### wakaranai's blog

By wakaranai, history, 11 days ago,

Array length n <= 100

Array elements can be up to 1e9.

If the elements were ~ 2e5 it could be done by fixing the length of subsets and counting them individually with the mobius function. But I cant think of any way to optimize this approach to work for the given constraints.

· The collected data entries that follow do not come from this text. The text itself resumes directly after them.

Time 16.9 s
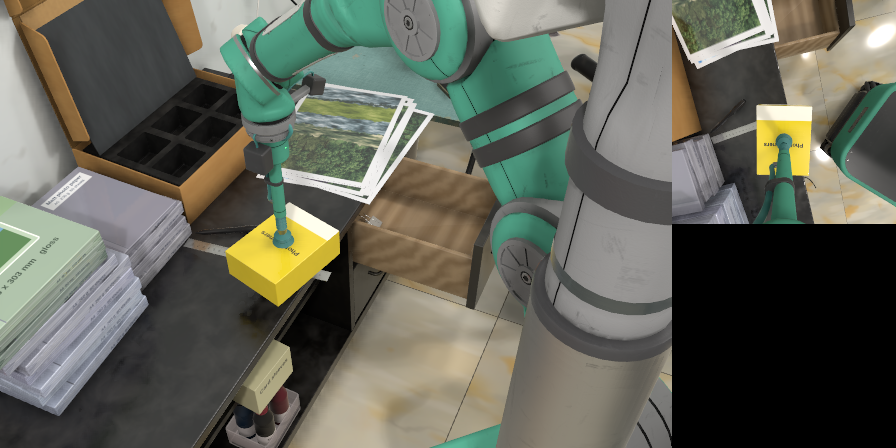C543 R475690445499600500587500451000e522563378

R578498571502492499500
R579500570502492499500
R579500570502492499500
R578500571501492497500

Does this problem require a completely different approach/technique?

• +11

 » 11 days ago, # | ← Rev. 2 →   +1 The possible GCDs of a subset must divide at least one of the array elements: considering only them should get AC.
 » 11 days ago, # |   +8 If the elements were ~ 2e5 it could be done by fixing the length of subsets and counting them individually with the mobius function. But I cant think of any way to optimize this approach to work for the given constraints.it's not morbin time :(
 » 11 days ago, # | ← Rev. 5 →   +8 Let the array be $A$. Let $M = max(A[1],A[2]...A[n])$. There are $O({z}^{1/3})$ divisors of $z$. Every $gcd$ has to be a divisor of some $A[i]$. So, there are $O(N*{M}^{1/3})$ different values possible for $gcd$. Let $dp[j]$ represent the number of subsets having $gcd = j$. If I'm at index $i$, update all the values of $dp[gcd(j,A[i])]$ via forward style DP. Iterate over $j$ from lower to higher value for correct order. (Take care of the case when $j=0$).$dp[gcd(j,A[i])] <= (dp[gcd(j,A[i])] + dp[j]) \,\, mod \,\, ({10}^{9}+7)$
•  » » 11 days ago, # ^ |   0 Thanks. I'll try that
•  » » » 11 days ago, # ^ | ← Rev. 2 →   +3 Note that you can still use the Mobius function (only over the values $j$) instead of DP.
•  » » » » 11 days ago, # ^ |   0 Yep, it passed with mobius. Thanks!